過去と、今と、未来の狭間で【進撃の巨人 エルヴィン 前編】
第34章 報告したが故に・・・
このまま黙っていたとしても余計騒ぎが大きくなるだろうという
ミケの判断は多分正しい。
話を聞いたエルヴィンは思案顔になり「困ったな・・・」と呟いた。
「ナナシを狙う男が増えた・・・という事か」
「違う。おまえが食費をケチっていたせいで兵士が暴走しているだけだ」
顔に絶望線を浮かべながらエルヴィンの言葉を訂正したミケは、
大きく溜息を吐くと切実に訴えた。
「今度の予算が取れたら絶対食費にも回せ。
あとナイルの所から料理人も連れて来い。
あいつを脅すネタはいくらでも持っているだろう?
今使わずにどうする。
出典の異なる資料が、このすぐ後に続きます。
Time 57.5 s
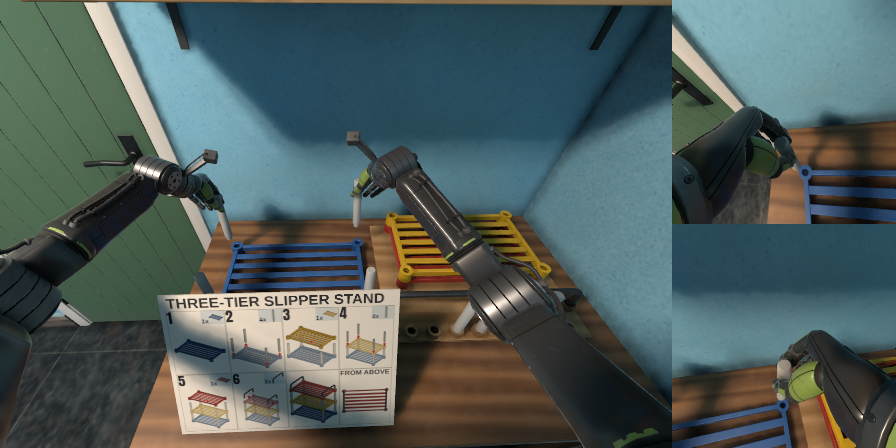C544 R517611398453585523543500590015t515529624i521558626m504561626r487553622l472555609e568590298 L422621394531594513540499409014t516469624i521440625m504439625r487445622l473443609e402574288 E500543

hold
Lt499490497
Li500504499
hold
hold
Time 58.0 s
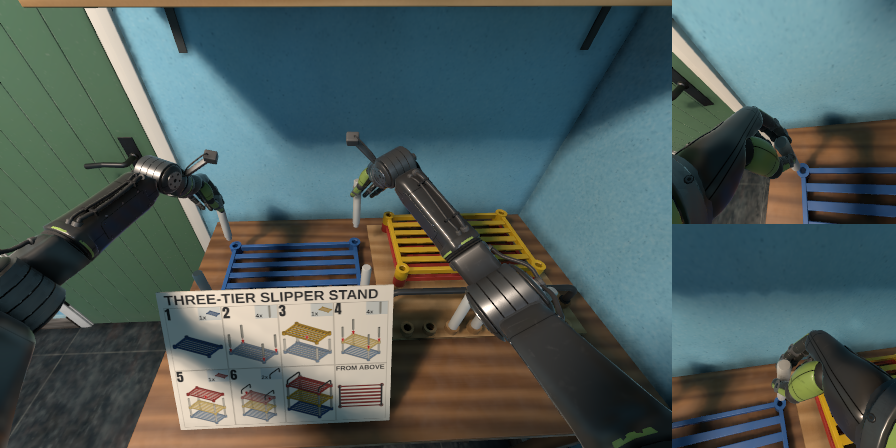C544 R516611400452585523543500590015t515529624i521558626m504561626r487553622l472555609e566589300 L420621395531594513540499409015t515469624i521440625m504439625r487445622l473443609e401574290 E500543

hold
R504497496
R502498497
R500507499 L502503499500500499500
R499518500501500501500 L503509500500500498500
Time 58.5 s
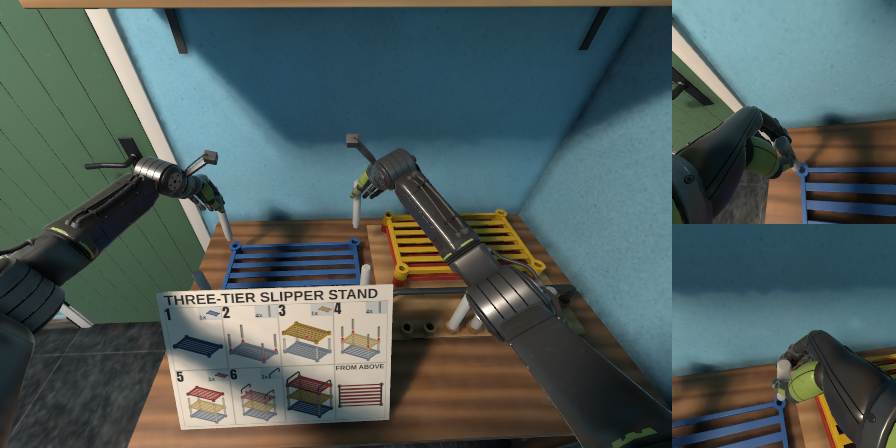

調査兵団がこんな下らないことで
解散しても良いのか?」
「解散させないように努力しよう。
ナイルには良い料理人を紹介してもらえるように働きかけるさ」
「そうしてくれ」
真面目に受け答えするエルヴィンをジッと見つめ、
ナナシは「普通にしていればイケメンなのに・・・」と
残念な思いを抱いていた。
ナナシにしてくる変態的な言動を抜きにすれば、
割りと好みだったりするのだ。
金髪碧眼の容姿や、低い声も色気たっぷりで実に良い。
仕事の時見せる、腹黒い笑みもそれはそれで眺めていたいと思うのに・・・
何故自分と対峙する時だけ言動がおかしくなるのかと残念に思う。
あれだ・・・エルヴィンの容姿に、
エルヴィンとミケとリヴァイの性格を足して
それぞれ二で割ってぶち込んだら、
理想の男が出来る・・・みたいな?
我ながら最低な事を考えているなと悶えていると、
怪訝そうな2つの視線を感じて我に返る。